Debe subrayarse que, cuando reflexionó sobre política,
elaborando juicios controvertidos, la finalidad era contribuir al mejoramiento
de nuestra convivencia. No quiso engrosar la tradición de pensadores que
inventan utopías para acabar con lo político; esa dimensión era ineludible para
su análisis. Por supuesto, personas a quienes trató, como Jaspers o el mismo
Heidegger, merecen una especial consideración en su ideario. En cuanto a sus
trabajos intelectuales, cabe resaltar que no tienen un rigor estrictamente
filosófico, porque, con regularidad, la historia e incluso el periodismo dejan
huella en las composiciones arendtianas. En cualquier caso, sus textos contaron
con la fortuna de gestar debates que, sin duda, sirven para examinar los
problemas del presente.
En su infinito afán de comprensión, Arendt no se
arredraba frente a prejuicios o dogmas que invocaban sus allegados.

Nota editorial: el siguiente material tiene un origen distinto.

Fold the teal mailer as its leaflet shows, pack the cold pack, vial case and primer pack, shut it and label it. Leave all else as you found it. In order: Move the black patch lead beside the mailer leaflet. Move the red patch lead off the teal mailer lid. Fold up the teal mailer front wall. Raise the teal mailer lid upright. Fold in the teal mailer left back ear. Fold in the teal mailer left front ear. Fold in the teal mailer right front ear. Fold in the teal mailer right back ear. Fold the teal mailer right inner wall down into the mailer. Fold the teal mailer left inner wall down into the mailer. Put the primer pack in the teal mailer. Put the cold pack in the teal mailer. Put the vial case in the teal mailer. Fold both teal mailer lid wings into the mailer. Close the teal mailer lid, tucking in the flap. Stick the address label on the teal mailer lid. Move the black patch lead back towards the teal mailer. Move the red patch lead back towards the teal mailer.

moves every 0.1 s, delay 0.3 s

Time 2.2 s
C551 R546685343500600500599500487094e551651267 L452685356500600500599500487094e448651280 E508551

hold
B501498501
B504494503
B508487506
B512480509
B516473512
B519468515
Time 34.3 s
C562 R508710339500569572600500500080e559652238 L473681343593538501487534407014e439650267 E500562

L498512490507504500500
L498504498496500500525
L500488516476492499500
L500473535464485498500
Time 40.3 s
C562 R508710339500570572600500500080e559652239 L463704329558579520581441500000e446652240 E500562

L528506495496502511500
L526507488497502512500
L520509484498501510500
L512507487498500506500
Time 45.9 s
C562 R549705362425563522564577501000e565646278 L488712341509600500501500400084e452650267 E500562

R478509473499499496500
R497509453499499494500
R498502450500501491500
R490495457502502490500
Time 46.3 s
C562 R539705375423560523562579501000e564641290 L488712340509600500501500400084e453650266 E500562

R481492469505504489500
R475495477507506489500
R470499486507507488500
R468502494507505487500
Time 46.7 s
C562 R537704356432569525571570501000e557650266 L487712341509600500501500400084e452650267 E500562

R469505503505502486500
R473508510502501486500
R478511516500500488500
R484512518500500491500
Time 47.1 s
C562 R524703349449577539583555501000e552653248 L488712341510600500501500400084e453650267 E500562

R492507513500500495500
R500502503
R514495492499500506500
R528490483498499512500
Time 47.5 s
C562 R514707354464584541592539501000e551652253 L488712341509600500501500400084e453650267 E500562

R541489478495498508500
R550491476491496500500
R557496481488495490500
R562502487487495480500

Eichmann en Jerusalén, su obra publicada
el año 1961, es un claro ejemplo de aquello. Manifestó entonces que el mal no
se presentaba sólo en seres monstruosos. Cumplir con un deber burocrático, por
más moral que pareciera, podía conducir al infierno político. El Tercer Reich
nos había enseñado que hasta un funcionario insípido podía contribuir a la
consumación de colosales atrocidades. Mas no se limitó a señalar esto, muy
importante para entender la condición humana. Opinó asimismo que los judíos, sus
compañeros de fe, no hicieron lo suficiente para defenderse del nazismo. Fue un
ejercicio de autocrítica que, obviamente, puso a prueba su gallardía
intelectual. Vale la pena decir que, como ocurrió con diferentes reflexiones,
su planteo no fue objeto de ninguna retractación.